Add option to ignore overlapping speech regions #15

Closed Jamiroquai88 closed 7 years ago

Jamiroquai88 commented 7 years ago

Hi, is there some way to ignore overlaping speech in DER scoring? It is quite common to use collar with size 0.25 (I know how to do that), but I can not see option to ignore overlaps. Thanks

hbredin commented 7 years ago

What does "ignoring overlaps" mean exactly?

At least two different ways of doing this come to mind:

I don't have time right now to work on this but I'd gladly consider a pull request adding this feature.

The former is easier to implement than the latter, and could be easily added to UEMSupportMixin: https://github.com/pyannote/pyannote-metrics/blob/develop/pyannote/metrics/utils.py#L35 and all metrics supporting this UEMSupportMixin.

Jamiroquai88 commented 7 years ago

ignoring overlaps means, that you do not evaluate overlapped segments, from md-eval.pl script: to limit scoring to those time regions in which only a single speaker is speaking

hbredin commented 7 years ago

limit scoring to those time regions in which only a single speaker is speaking

Does this mean that regions in which no speaker is speaking are removed as well? In other words, should non-speech regions be discarded as well? This could have a huge impact on files with a lot of non-speech regions...

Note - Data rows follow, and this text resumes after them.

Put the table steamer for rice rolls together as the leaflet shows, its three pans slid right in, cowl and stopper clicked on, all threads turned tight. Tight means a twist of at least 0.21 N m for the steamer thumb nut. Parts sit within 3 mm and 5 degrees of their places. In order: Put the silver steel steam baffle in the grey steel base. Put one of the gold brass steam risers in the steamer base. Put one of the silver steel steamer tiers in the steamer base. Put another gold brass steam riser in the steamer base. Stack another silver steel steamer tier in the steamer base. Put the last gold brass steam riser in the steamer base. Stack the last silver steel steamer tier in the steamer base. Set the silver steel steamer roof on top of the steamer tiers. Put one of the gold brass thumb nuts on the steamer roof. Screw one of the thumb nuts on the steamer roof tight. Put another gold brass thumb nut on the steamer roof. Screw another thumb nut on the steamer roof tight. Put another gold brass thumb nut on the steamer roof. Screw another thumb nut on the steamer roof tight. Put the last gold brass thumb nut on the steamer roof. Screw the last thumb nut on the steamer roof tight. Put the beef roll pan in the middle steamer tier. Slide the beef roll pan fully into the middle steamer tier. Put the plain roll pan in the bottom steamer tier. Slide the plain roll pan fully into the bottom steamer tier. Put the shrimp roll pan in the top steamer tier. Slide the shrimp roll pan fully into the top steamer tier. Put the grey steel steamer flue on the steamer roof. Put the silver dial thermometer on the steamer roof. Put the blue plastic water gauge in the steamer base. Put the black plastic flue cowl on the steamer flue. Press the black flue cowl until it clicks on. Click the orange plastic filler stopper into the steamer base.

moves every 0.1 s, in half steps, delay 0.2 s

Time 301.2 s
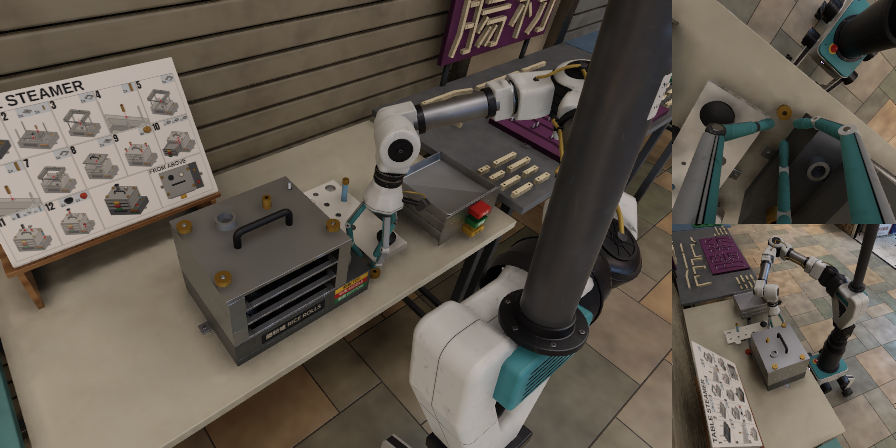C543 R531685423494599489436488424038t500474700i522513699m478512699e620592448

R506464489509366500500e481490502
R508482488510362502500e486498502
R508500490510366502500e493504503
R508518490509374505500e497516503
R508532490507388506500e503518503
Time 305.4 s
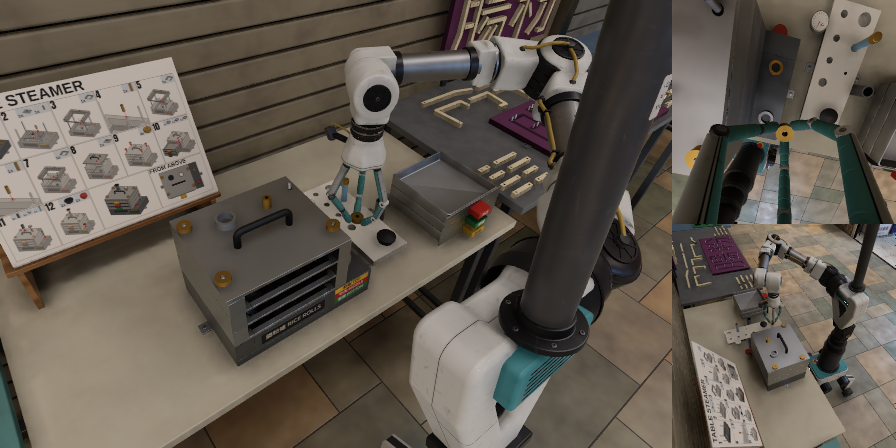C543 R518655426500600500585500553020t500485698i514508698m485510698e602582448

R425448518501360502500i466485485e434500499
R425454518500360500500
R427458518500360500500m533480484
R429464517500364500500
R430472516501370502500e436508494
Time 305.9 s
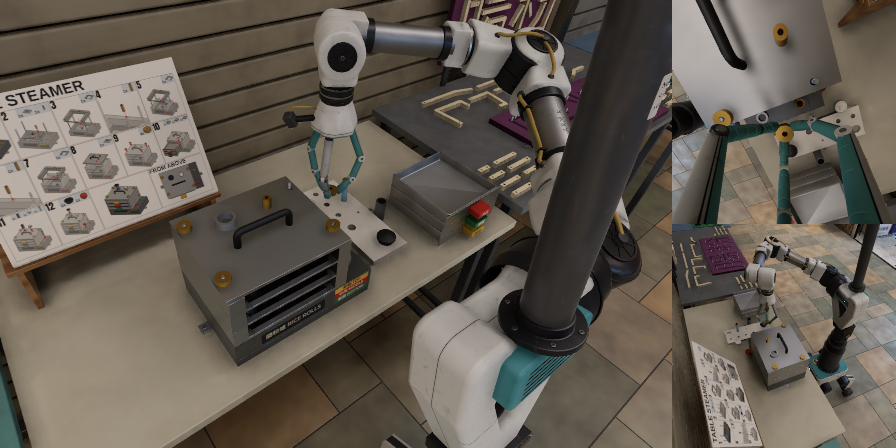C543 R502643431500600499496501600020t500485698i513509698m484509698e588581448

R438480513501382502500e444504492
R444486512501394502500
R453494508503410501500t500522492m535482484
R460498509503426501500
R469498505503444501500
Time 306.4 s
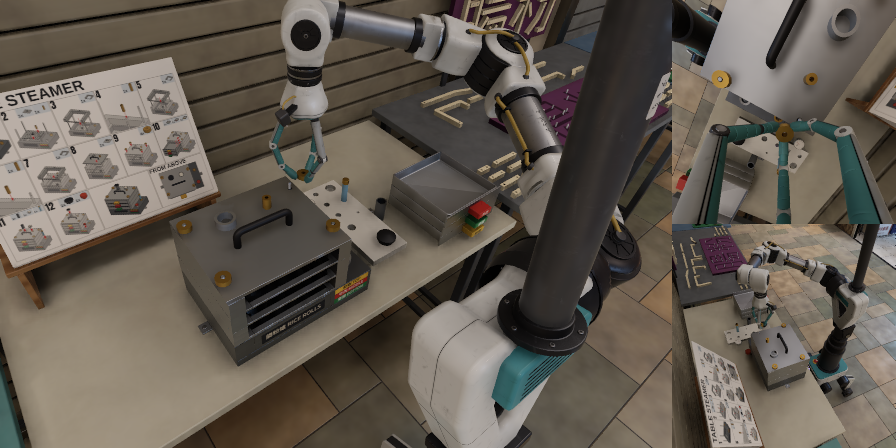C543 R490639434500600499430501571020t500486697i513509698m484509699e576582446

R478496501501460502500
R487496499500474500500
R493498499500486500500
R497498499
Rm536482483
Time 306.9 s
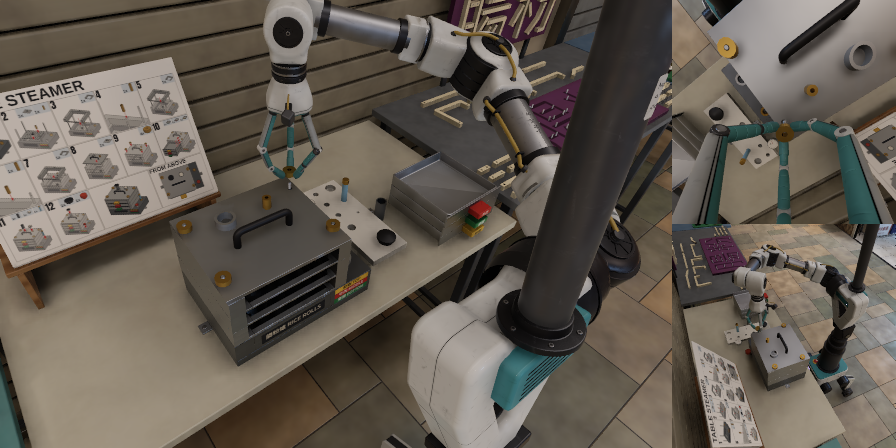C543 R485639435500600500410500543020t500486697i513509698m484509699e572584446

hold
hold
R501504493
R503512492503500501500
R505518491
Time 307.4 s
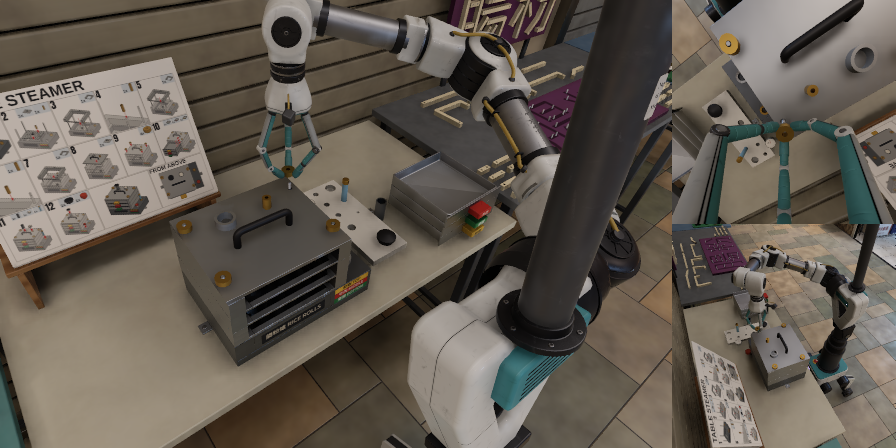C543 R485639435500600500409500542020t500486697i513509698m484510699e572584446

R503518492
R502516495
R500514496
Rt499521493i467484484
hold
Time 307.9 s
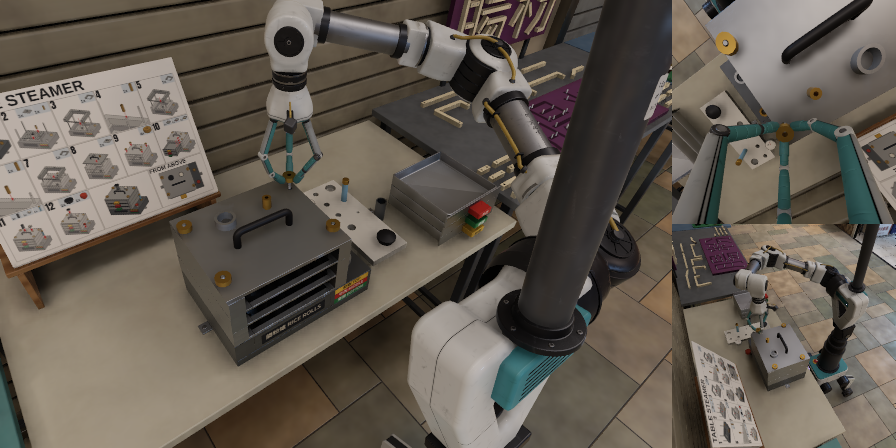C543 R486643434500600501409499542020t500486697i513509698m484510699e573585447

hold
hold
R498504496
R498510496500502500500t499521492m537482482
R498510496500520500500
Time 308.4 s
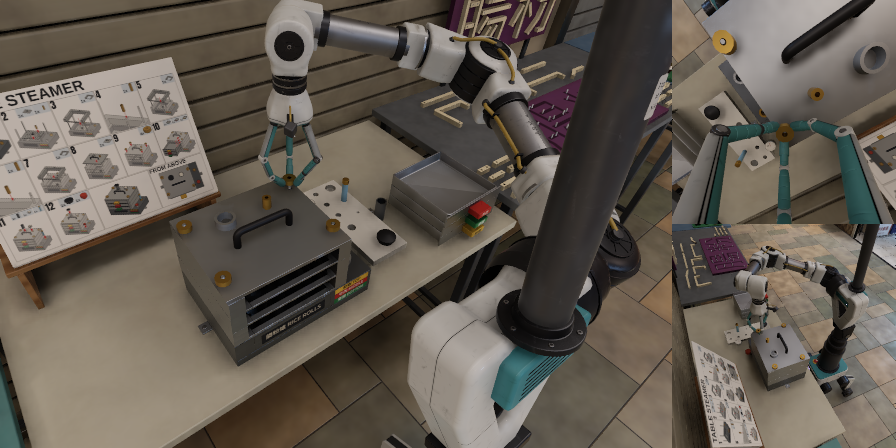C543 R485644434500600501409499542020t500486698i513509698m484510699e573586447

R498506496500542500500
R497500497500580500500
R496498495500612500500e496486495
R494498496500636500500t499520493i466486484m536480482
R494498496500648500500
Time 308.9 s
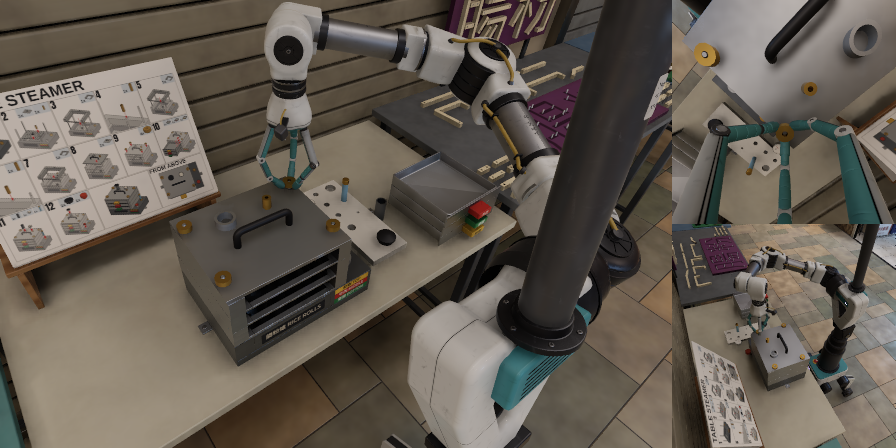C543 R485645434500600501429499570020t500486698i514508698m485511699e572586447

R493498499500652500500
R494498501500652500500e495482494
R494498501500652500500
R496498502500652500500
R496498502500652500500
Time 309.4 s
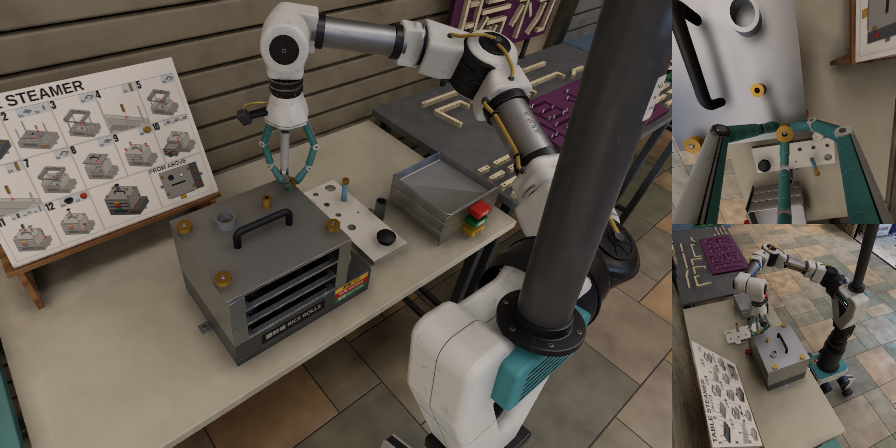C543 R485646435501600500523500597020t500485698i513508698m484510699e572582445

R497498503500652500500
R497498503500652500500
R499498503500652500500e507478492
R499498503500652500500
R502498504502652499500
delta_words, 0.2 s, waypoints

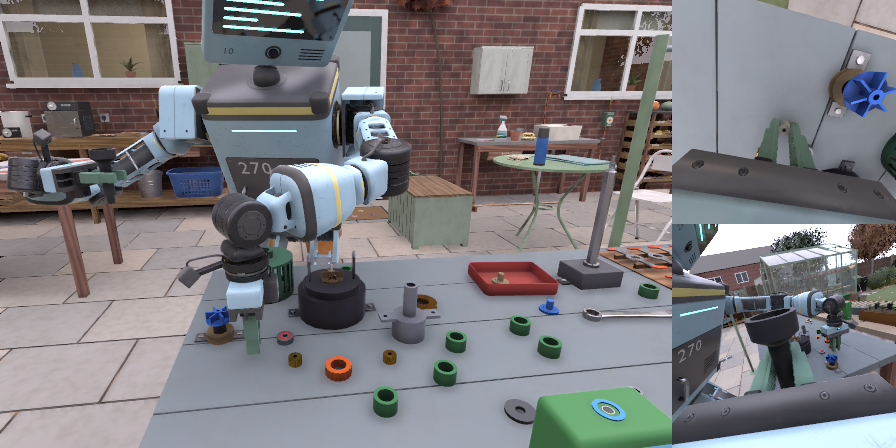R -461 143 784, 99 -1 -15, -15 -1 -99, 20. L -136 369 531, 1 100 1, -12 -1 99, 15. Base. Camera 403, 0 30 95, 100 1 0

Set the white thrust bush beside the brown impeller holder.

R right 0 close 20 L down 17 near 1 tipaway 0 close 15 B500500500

Jamiroquai88 commented 7 years ago

no, you still score regions with non-speech as a part of DER, you just do not score overlapped regions. Point is, that very common DER setup is with collar of size 0.25 and without scoring overlapped regions, because it is too difficult to detect and assign overlapped segments.

hbredin commented 7 years ago

OK. Got it.

Not sure "being too difficult" is a good justification for adding such a feature, though... On the other hand, the fact that this is a very common DER setup is.

Therefore, I'll try to implement this in next release but cannot provide any ETA.

In the meantime, I would gladly guide you if you'd like to add it yourself. This is (more or less) just a matter of finding overlapping region (using reference.co_iter(reference) for instance) and then extrude those regions from uem.

hbredin commented 7 years ago

A new skip_overlap option has been added. It is available in the develop branch and will be part of next official release.

@Jamiroquai88 I would really appreciate if you could give me some feedback on this.